Ramazan ayı vedaya hazırlanıyor.
Gelişinde sevinç yükünü yüklendiği gibi, gidişinde de hüzün yükünü yükleniyor. Kaç Ramazanlık ömrümüz var şu dünyada?
Her ömrünü tamamlayan Ramazan aslında bizim ömrümüze bir çentik atıp gidiyor.
Bir uyanma ayı olarak kaldı hafızamda Ramazan.
İnsan oruçlu olduğu zamanlar daha çok farkına varıyor teğet geçtiği şeylerin.
Nefsi arzular manevi hasletlerin önünden çekiyor.
Oruç tutmanın her zamankinden çok daha yaralarımıza merhem olduğu bir çağdayız.
Bitmek bilmeyen arzular, sönmeyen ihtiras ateşi, haz düşkünlüğü oruçla haddini biliyor.
Yemeden içmeden durmak, yeme içmenin işgal ettiği alanlara kendini gösterme fırsatı tanıyor.

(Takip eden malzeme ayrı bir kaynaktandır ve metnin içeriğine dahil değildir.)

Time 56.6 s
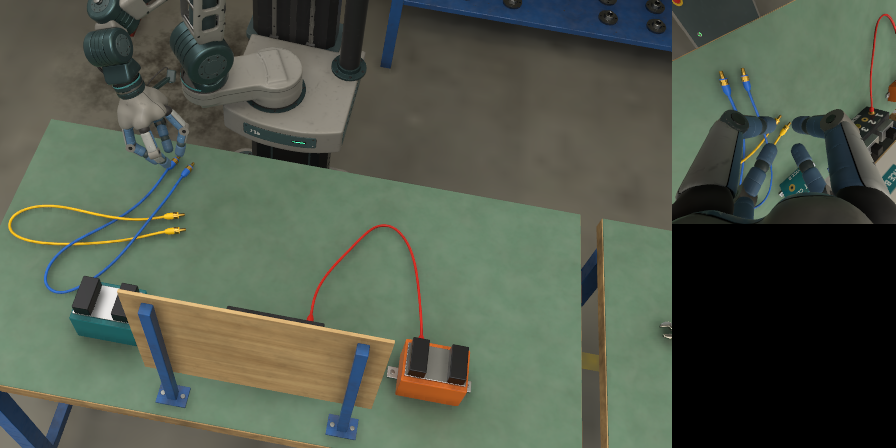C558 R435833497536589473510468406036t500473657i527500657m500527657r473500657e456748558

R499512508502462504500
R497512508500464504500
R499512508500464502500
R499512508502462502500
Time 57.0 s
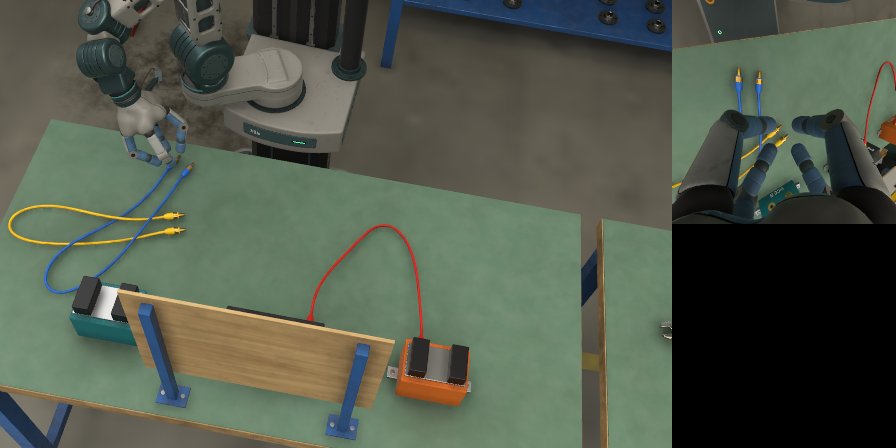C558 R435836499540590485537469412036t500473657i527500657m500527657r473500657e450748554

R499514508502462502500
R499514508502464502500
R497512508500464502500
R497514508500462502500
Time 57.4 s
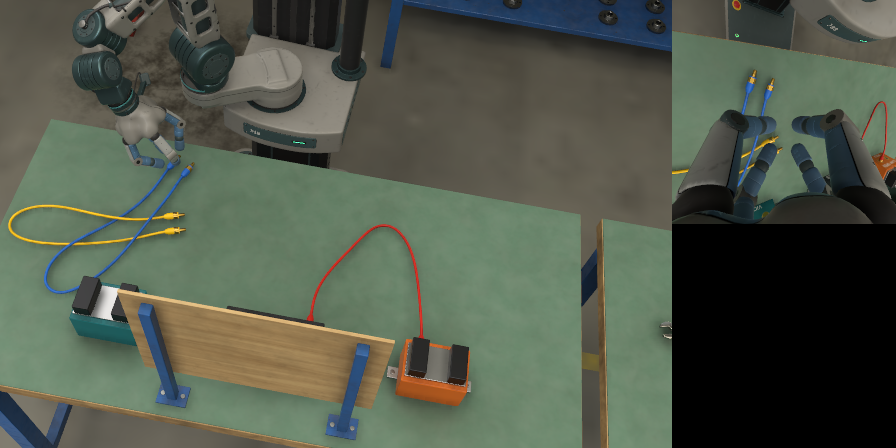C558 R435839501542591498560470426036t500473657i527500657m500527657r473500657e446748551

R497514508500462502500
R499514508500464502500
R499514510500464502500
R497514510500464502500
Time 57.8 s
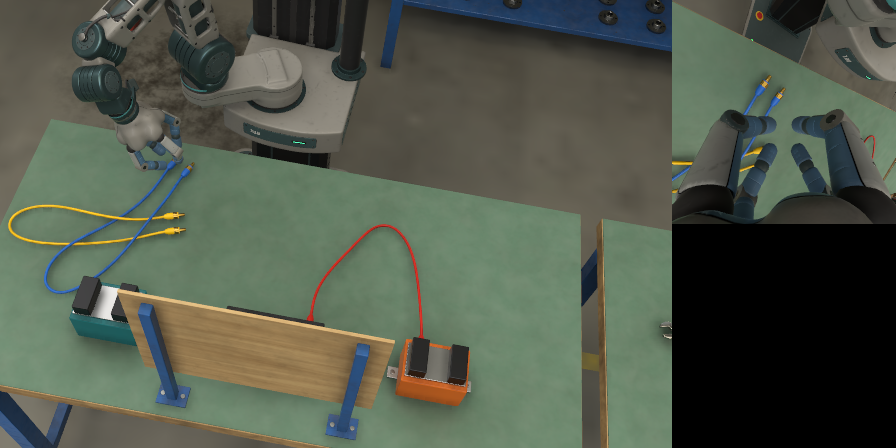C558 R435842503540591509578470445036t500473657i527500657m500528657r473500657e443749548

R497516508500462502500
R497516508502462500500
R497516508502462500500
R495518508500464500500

Yeme içme ve fizyolojik ihtiyaçlar insanının sindirim sistemini kontrolsüzleştirip duyarsızlaştırıyor. Sosyal felaketleri, toplumsal erozyonları da rahatlıkla sindirir hale geliyoruz.
Adaletsizlik, yoksulluk, kanaatsizlik, kapitalizm, komşusu açken kendisi tok sabahlayan insanların varlığı kimseyi rahatsız etmiyor.